TOKYO/WASHINGTON (Reuters) - U.S. President Donald Trump and Japanese Prime Minister Shinzo Abe agreed on Saturday to meet early next month, affirming the importance of bilateral ties while setting the stage for potentially sensitive trade talks.
Trump’s administration has put the focus of the Abe visit, one of the first summits of the new presidency, on starting bilateral trade talks. Japan says it is preparing for all contingencies in dealing with Trump, who pulled America out of an Asia-Pacific trade deal Japan had championed and who has said Japan does not offer fair access to U.S. carmakers.
“President Trump affirmed the ironclad U.S. commitment to ensuring the security of Japan,” during a telephone call in which they agreed to meet in Washington on Feb. 10, the White House said.
Abe told reporters that at the coming meeting, “I would like to have a candid exchange of views on the economy and security issues as a whole.”
The two leaders discussed the automotive industry, said senior government spokesman Koichi Hagiuda, without giving details. The White House statement said the two “committed to deepen the bilateral trade and investment relationship.”
Trump has threatened a “border tax” on imports into the United States and has said Japan has unfair barriers to foreign auto imports. Japanese officials have pointed out that there are no tariffs on foreign car imports into Japan and maintain there are no discriminatory non-tariff barriers.

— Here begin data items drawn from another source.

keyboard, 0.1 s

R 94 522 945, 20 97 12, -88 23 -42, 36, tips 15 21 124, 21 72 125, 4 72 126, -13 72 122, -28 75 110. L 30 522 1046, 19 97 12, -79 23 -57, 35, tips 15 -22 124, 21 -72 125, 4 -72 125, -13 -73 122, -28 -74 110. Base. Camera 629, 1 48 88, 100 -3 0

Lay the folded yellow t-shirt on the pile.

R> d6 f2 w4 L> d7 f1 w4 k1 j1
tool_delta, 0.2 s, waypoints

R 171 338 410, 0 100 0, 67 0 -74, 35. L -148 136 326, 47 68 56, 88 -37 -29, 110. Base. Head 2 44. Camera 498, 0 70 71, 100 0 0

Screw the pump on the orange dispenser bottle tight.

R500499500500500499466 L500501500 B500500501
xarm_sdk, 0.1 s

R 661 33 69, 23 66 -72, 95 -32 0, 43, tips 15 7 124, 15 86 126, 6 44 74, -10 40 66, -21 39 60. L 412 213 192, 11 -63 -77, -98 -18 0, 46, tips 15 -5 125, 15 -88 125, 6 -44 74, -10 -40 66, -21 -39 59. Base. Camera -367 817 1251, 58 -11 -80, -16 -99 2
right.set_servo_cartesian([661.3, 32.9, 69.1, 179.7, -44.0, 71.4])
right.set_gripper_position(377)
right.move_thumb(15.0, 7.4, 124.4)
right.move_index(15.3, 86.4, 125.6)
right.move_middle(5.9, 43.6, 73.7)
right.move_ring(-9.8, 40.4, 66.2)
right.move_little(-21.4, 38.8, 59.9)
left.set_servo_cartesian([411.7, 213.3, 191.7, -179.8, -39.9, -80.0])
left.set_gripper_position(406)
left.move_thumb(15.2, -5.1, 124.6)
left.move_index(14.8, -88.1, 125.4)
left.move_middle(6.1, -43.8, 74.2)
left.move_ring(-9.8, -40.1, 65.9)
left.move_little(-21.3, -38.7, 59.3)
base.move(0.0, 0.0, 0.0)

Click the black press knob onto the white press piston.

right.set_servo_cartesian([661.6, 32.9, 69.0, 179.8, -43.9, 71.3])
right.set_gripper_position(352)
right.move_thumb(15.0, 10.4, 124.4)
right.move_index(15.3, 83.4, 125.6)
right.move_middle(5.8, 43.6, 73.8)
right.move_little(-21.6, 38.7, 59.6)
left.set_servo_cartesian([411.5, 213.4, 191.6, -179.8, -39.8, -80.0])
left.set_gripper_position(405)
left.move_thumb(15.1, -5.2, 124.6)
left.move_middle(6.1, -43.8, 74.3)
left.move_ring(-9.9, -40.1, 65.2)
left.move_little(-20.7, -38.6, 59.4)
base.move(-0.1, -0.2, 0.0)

Trump and Abe agreed on the importance of economic ties between the world’s No. 1 and No. 3 economies, said Hagiuda, Abe’s deputy chief cabinet secretary.
On security, the two discussed a visit this week by Defense Secretary James Mattis, the first trip to the region by a Trump cabinet member.
“President Trump and Prime Minister Abe said they would consult and cooperate on the threat posed by North Korea,” the White House said.